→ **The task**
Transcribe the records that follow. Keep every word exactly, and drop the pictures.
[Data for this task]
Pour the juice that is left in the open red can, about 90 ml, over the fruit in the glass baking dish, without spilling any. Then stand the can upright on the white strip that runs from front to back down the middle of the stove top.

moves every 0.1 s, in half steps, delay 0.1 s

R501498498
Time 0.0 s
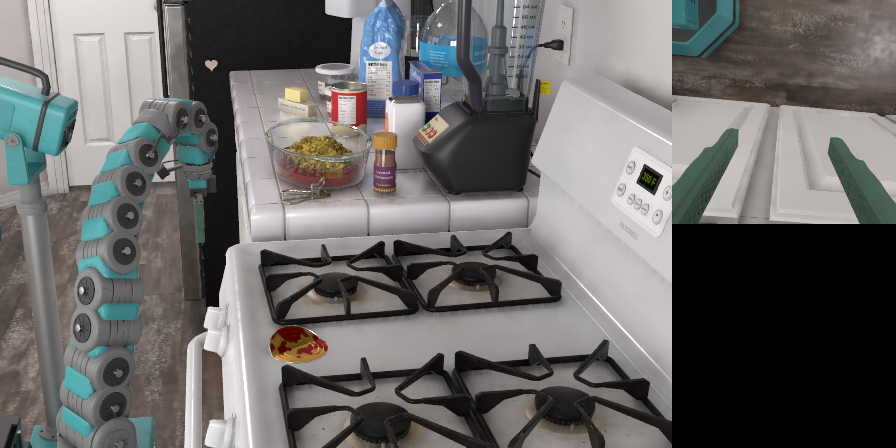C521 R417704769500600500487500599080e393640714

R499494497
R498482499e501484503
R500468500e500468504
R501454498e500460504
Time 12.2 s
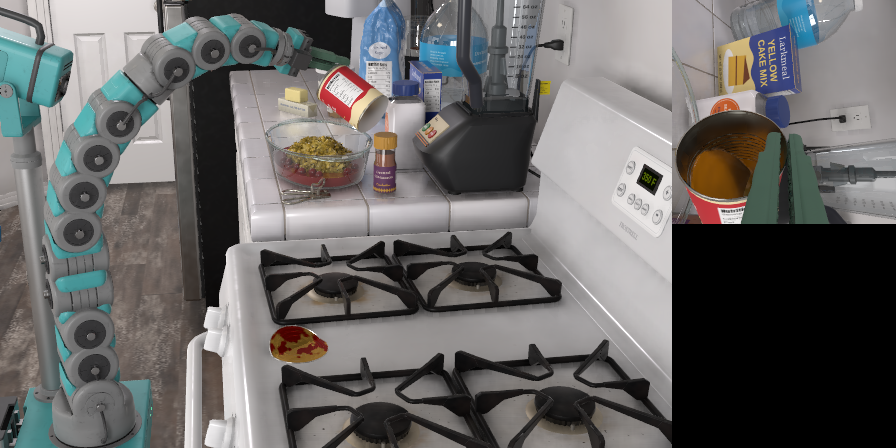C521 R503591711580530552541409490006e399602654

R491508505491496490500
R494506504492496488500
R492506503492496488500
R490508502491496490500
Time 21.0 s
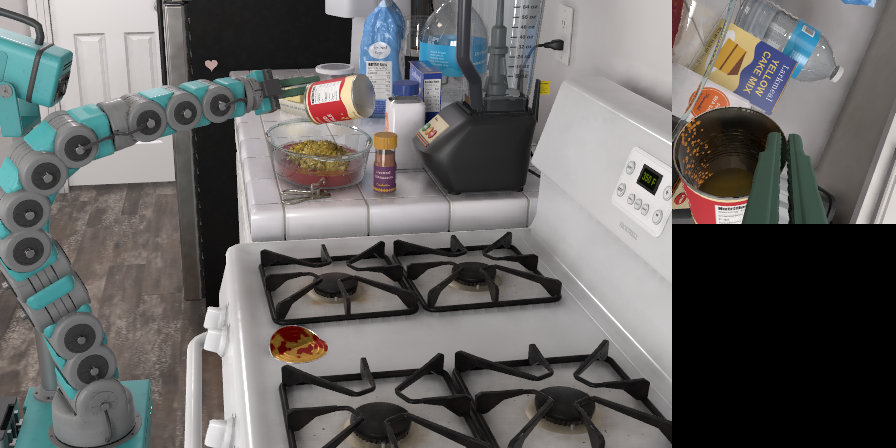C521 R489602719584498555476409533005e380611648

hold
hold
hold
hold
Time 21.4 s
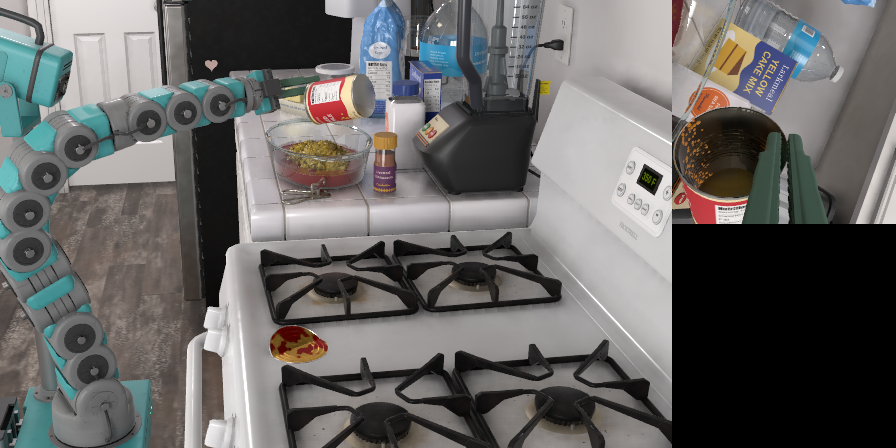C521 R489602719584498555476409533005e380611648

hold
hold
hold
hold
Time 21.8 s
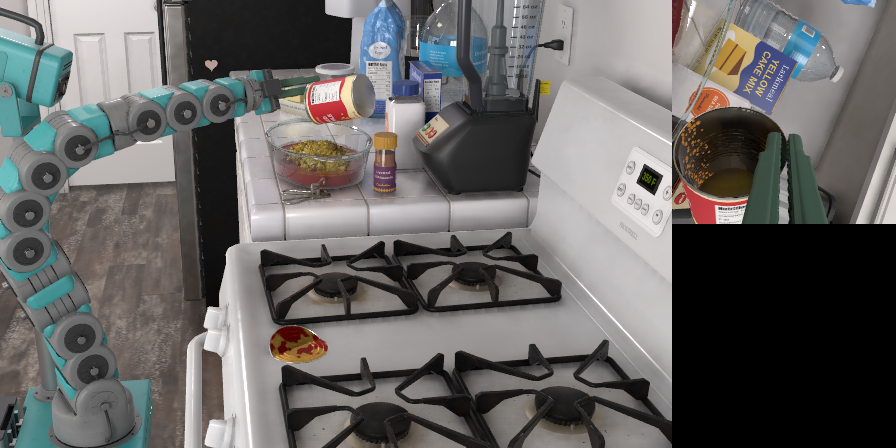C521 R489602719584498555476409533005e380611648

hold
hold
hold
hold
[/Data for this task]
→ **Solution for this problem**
Pour the juice that is left in the open red can, about 90 ml, over the fruit in the glass baking dish, without spilling any. Then stand the can upright on the white strip that runs from front to back down the middle of the stove top.

moves every 0.1 s, in half steps, delay 0.1 s

R501498498
Time 0.0 s
C521 R417704769500600500487500599080e393640714

R499494497
R498482499e501484503
R500468500e500468504
R501454498e500460504
Time 12.2 s
C521 R503591711580530552541409490006e399602654

R491508505491496490500
R494506504492496488500
R492506503492496488500
R490508502491496490500
Time 21.0 s
C521 R489602719584498555476409533005e380611648

hold
hold
hold
hold
Time 21.4 s
C521 R489602719584498555476409533005e380611648

hold
hold
hold
hold
Time 21.8 s
C521 R489602719584498555476409533005e380611648

hold
hold
hold
hold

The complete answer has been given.